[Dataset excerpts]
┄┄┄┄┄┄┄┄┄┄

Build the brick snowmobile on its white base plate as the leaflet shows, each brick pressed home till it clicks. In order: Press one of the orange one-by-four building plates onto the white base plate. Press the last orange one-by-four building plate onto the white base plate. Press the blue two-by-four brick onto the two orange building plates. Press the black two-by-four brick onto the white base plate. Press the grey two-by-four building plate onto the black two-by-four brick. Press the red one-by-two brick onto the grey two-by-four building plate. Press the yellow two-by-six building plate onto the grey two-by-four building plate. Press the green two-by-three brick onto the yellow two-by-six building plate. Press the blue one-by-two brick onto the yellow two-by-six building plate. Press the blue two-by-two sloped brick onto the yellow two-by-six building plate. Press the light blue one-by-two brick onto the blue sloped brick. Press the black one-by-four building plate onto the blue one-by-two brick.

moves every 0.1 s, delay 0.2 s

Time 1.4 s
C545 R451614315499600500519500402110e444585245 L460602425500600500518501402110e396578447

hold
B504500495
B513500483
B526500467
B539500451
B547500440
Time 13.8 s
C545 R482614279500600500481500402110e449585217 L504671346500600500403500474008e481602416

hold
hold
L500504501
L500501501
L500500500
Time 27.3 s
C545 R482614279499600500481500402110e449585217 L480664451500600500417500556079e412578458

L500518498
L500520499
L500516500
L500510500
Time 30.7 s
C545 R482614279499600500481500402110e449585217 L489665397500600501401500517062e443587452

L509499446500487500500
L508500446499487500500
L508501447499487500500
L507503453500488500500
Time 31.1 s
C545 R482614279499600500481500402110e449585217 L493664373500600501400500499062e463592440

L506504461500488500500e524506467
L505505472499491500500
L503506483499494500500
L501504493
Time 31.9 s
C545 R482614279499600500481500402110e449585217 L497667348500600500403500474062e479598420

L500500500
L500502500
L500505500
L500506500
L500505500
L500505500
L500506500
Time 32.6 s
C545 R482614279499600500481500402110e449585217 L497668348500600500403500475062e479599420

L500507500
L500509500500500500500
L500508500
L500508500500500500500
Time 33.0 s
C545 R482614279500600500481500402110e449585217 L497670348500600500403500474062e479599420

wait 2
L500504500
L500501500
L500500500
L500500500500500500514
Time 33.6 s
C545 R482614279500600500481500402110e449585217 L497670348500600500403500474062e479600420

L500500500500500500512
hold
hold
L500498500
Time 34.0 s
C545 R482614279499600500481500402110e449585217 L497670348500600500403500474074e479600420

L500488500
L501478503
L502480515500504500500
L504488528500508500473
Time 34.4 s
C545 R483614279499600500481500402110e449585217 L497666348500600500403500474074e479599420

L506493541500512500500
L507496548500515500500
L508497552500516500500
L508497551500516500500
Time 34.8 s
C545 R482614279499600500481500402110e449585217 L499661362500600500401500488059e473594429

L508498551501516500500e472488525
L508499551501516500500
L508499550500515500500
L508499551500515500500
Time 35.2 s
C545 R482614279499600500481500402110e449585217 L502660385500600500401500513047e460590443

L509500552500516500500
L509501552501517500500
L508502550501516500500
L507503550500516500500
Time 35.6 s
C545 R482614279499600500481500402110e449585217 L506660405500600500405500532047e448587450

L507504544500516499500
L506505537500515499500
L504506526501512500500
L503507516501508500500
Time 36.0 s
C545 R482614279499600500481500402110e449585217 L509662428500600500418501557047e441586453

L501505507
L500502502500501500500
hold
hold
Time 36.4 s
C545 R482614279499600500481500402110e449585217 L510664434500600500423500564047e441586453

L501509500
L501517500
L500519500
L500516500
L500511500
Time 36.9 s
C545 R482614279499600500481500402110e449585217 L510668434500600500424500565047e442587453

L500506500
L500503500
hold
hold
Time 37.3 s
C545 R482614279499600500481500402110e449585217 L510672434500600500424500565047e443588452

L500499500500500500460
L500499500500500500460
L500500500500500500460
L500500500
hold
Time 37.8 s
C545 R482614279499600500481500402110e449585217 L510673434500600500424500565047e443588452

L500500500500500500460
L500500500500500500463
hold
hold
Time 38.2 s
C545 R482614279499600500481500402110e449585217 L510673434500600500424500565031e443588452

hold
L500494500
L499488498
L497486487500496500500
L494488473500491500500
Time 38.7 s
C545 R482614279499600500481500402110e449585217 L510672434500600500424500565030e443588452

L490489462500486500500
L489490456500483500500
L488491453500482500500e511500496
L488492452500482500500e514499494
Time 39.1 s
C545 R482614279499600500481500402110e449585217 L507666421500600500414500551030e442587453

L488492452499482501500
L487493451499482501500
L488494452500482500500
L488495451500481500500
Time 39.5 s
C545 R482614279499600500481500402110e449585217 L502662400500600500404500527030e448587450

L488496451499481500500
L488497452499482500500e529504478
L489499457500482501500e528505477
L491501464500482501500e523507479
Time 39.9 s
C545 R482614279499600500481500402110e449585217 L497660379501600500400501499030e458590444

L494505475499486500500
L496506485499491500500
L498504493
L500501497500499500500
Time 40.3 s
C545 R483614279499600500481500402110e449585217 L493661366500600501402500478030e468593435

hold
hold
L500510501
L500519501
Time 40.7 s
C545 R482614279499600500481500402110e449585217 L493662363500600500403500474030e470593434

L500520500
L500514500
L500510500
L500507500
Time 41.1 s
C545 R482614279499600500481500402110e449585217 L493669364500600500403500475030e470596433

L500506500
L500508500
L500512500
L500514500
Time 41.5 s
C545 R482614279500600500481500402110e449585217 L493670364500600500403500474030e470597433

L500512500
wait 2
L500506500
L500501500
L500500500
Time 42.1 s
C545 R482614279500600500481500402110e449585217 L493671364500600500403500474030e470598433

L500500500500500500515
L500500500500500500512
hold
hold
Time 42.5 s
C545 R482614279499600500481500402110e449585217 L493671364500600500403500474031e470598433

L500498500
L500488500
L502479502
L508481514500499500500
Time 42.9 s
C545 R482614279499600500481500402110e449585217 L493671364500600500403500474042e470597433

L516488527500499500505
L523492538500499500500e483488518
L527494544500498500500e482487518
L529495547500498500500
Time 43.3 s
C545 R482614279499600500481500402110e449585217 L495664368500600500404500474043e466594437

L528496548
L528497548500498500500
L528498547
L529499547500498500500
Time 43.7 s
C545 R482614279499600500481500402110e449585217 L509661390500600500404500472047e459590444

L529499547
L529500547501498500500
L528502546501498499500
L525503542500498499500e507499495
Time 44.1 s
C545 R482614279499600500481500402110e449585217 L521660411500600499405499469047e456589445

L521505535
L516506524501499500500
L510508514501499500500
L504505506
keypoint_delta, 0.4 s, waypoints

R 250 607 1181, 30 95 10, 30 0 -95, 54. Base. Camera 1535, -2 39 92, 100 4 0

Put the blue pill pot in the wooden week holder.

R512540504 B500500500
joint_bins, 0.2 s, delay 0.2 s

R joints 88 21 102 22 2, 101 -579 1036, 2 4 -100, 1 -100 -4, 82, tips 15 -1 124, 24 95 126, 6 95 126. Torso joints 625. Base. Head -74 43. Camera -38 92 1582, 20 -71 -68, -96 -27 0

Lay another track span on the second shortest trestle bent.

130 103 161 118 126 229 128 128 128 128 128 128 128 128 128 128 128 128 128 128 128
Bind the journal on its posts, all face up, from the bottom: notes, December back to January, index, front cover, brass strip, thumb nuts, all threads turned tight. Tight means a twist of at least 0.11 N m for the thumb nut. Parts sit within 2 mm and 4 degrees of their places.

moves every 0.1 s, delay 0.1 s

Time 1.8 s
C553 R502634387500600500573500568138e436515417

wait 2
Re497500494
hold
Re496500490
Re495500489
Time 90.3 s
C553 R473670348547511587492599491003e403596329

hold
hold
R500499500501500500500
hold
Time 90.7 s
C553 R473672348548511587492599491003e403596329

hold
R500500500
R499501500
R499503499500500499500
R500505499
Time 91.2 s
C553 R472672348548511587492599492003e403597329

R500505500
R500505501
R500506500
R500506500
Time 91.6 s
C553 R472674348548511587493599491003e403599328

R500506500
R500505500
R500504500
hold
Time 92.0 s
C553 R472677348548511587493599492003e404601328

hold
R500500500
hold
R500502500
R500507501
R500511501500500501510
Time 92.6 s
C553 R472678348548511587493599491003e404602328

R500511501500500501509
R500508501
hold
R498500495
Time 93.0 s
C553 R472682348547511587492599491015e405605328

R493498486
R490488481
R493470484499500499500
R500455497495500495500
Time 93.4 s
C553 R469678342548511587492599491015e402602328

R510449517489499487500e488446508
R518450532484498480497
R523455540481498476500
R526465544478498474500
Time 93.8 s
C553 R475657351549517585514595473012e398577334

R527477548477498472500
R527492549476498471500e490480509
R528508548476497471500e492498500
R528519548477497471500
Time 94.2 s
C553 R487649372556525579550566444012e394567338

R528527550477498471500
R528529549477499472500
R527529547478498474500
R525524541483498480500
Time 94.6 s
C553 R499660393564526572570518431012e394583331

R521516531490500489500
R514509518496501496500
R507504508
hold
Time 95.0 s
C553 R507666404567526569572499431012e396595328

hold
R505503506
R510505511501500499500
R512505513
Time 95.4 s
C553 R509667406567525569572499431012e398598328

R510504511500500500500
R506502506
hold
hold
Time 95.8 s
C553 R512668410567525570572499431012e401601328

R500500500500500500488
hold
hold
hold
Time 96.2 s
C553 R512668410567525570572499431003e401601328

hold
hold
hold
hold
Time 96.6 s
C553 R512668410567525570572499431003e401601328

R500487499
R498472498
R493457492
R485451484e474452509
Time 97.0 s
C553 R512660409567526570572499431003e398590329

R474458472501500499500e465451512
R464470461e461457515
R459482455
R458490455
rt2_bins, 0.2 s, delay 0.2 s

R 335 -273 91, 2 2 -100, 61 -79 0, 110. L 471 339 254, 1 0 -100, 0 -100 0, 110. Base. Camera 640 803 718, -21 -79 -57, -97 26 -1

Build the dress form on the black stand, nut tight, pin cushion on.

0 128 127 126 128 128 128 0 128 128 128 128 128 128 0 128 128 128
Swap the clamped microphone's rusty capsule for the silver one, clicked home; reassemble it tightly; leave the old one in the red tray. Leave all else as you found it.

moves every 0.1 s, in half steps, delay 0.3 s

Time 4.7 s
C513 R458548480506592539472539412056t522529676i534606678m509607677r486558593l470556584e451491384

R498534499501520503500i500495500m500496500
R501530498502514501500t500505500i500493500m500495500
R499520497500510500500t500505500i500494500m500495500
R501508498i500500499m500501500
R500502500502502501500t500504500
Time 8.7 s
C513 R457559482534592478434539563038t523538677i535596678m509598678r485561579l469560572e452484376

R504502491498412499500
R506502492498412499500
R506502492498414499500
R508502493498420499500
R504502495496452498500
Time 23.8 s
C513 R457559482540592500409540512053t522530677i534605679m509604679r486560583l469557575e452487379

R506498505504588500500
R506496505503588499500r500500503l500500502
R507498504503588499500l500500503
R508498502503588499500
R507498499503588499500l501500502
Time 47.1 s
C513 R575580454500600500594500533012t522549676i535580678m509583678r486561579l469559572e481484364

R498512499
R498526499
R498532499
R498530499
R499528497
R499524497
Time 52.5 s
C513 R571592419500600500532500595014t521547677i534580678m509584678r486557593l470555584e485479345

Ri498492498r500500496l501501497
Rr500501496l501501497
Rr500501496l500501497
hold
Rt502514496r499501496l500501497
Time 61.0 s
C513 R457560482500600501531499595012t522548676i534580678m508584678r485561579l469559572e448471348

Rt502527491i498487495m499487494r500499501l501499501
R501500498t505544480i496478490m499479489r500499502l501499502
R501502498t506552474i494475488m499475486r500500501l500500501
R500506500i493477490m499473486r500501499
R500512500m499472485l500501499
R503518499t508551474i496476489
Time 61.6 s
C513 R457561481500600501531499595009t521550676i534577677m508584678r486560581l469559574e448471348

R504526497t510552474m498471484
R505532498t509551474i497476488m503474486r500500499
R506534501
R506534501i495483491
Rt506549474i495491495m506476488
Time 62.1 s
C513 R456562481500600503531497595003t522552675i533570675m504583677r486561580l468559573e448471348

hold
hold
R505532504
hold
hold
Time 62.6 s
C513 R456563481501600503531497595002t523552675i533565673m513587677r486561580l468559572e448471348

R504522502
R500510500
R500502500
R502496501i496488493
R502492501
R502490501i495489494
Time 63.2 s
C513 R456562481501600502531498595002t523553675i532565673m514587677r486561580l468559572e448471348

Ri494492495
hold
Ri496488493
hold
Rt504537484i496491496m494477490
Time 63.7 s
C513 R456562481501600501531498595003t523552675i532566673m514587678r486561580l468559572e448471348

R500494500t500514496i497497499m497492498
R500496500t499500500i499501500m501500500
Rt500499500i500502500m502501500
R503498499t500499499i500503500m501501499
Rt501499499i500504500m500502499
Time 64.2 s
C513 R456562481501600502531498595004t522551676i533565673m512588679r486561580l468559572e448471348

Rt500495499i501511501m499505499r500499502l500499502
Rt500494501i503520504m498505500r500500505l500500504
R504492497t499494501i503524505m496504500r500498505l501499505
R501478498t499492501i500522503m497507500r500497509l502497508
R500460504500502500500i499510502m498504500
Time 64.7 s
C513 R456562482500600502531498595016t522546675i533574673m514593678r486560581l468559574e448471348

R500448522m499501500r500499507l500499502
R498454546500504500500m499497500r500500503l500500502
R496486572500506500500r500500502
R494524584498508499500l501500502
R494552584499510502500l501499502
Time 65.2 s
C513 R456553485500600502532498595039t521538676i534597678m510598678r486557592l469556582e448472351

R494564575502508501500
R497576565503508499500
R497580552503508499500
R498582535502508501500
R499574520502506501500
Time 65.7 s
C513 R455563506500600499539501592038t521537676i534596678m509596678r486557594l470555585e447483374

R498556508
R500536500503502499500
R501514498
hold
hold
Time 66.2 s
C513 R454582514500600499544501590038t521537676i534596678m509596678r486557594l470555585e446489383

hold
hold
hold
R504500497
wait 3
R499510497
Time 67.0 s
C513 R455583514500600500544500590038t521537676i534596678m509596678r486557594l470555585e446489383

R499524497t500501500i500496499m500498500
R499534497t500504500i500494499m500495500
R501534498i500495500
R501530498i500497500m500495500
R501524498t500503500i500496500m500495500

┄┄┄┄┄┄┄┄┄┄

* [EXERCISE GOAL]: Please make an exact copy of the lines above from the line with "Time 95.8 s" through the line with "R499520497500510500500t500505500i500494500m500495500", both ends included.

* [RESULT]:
Time 95.8 s
C553 R512668410567525570572499431012e401601328

R500500500500500500488
hold
hold
hold
Time 96.2 s
C553 R512668410567525570572499431003e401601328

hold
hold
hold
hold
Time 96.6 s
C553 R512668410567525570572499431003e401601328

R500487499
R498472498
R493457492
R485451484e474452509
Time 97.0 s
C553 R512660409567526570572499431003e398590329

R474458472501500499500e465451512
R464470461e461457515
R459482455
R458490455
rt2_bins, 0.2 s, delay 0.2 s

R 335 -273 91, 2 2 -100, 61 -79 0, 110. L 471 339 254, 1 0 -100, 0 -100 0, 110. Base. Camera 640 803 718, -21 -79 -57, -97 26 -1

Build the dress form on the black stand, nut tight, pin cushion on.

0 128 127 126 128 128 128 0 128 128 128 128 128 128 0 128 128 128
Swap the clamped microphone's rusty capsule for the silver one, clicked home; reassemble it tightly; leave the old one in the red tray. Leave all else as you found it.

moves every 0.1 s, in half steps, delay 0.3 s

Time 4.7 s
C513 R458548480506592539472539412056t522529676i534606678m509607677r486558593l470556584e451491384

R498534499501520503500i500495500m500496500
R501530498502514501500t500505500i500493500m500495500
R499520497500510500500t500505500i500494500m500495500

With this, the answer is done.